Cependant, avec le vieillissement, la quantité de cholestérol dans l’oreille interne tend à diminuer. Cette baisse impacte directement la flexibilité des CCE. Sans une quantité suffisante de cholestérol, ces cellules ne peuvent plus s’étirer efficacement, réduisant ainsi leur capacité d’amplification. En conséquence, les sons perçus deviennent moins clairs, moins distincts, conduisant progressivement à une perte auditive.
Des souris pour comprendre
L’équipe de recherche a observé que, tout comme chez l’homme, le cholestérol dans l’oreille interne des souris tend à diminuer avec l’âge. Cette observation a suscité des questions sur les mécanismes sous-jacents de cette diminution.
En approfondissant leurs recherches, les scientifiques ont identifié une enzyme, la CYP46A1, dont la fonction principale est de décomposer le cholestérol pour le recycler. Étonnamment, le niveau de cette enzyme était nettement plus élevé chez les souris âgées par rapport aux jeunes. Cette augmentation de la CYP46A1 chez les souris âgées suggère qu’elle pourrait être responsable de la dégradation accrue du cholestérol dans l’oreille interne, conduisant à sa diminution globale.
Cette découverte est significative, car elle établit un lien direct entre l’activité de l’enzyme CYP46A1 et la baisse du cholestérol dans l’oreille, offrant ainsi une piste pour comprendre les mécanismes moléculaires de la perte auditive liée à l’âge et pour envisager de nouvelles stratégies thérapeutiques.
Les phytostérols à la rescousse
Face à cette perte de cholestérol, les chercheurs se sont tournés vers les phytostérols, des composés d’origine végétale similaires au cholestérol. L’un des avantages majeurs de ces molécules est leur capacité à franchir la barrière hémato-encéphalique, une membrane protectrice qui empêche de nombreuses substances, dont le cholestérol, d’entrer dans le système nerveux central et l’oreille interne.
Les chercheurs ont alors conçu une expérience où des souris jeunes étaient exposées à un médicament (efavirenz) stimulant l’activité de l’enzyme CYP46A1, reproduisant ainsi artificiellement la perte de cholestérol observée chez les souris âgées. Parallèlement à cela, ces souris ont été mises sous un régime alimentaire enrichi en phytostérols pendant une durée de trois semaines.
Les résultats ont dépassé les attentes. Non seulement les phytostérols ont compensé la perte de cholestérol, mais ils ont également restauré la fonction des cellules ciliées externes, ces amplificateurs naturels du son. Cette amélioration suggère que les phytostérols pourraient jouer un rôle protecteur contre la perte auditive liée à l’âge.
Vers une solution pratique
Les phytostérols, connus pour leurs bienfaits sur la santé, notamment dans la régulation du cholestérol sanguin, sont couramment intégrés dans divers compléments alimentaires.
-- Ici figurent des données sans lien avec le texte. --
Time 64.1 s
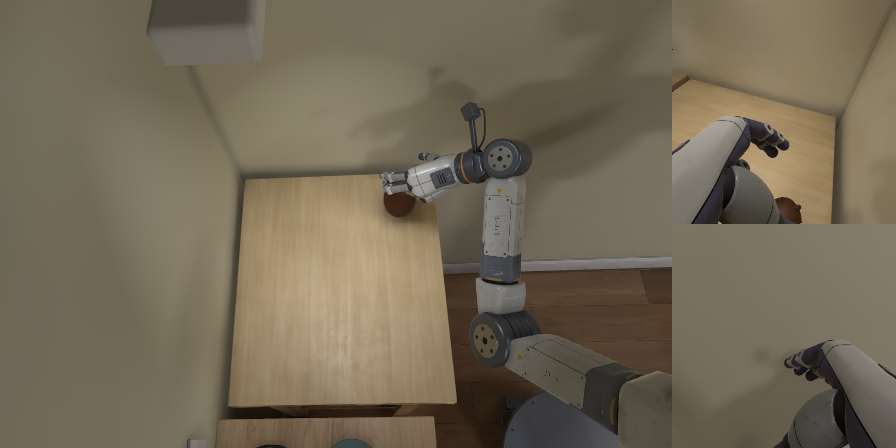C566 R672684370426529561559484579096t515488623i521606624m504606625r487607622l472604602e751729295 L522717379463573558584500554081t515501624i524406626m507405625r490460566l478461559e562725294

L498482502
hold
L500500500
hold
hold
Ces compléments, accessibles au grand public sans nécessité de prescription médicale, rendent les phytostérols facilement disponibles pour une large part de la population. Dans le contexte de la recherche sur la perte auditive liée à l’âge, cette accessibilité pourrait offrir une approche pratique et non invasive pour traiter ou prévenir cette affection.
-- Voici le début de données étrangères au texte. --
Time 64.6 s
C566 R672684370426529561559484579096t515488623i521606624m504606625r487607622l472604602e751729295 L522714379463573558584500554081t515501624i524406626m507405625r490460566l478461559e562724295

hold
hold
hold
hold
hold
Toutefois, bien que les premières études sur les souris soient prometteuses, il est impératif d’approfondir ces recherches. Les souris utilisées étaient jeunes, et il serait essentiel de reproduire ces tests sur des souris plus âgées pour simuler de manière plus réaliste la perte auditive.
De plus, bien que les souris soient des modèles biologiques couramment utilisés en recherche, les résultats obtenus sur elles ne garantissent pas une efficacité similaire chez l’homme. Des essais cliniques sur des volontaires humains seraient donc nécessaires pour évaluer l’efficacité, la sécurité et la posologie des phytostérols dans le traitement de la perte auditive liée à l’âge.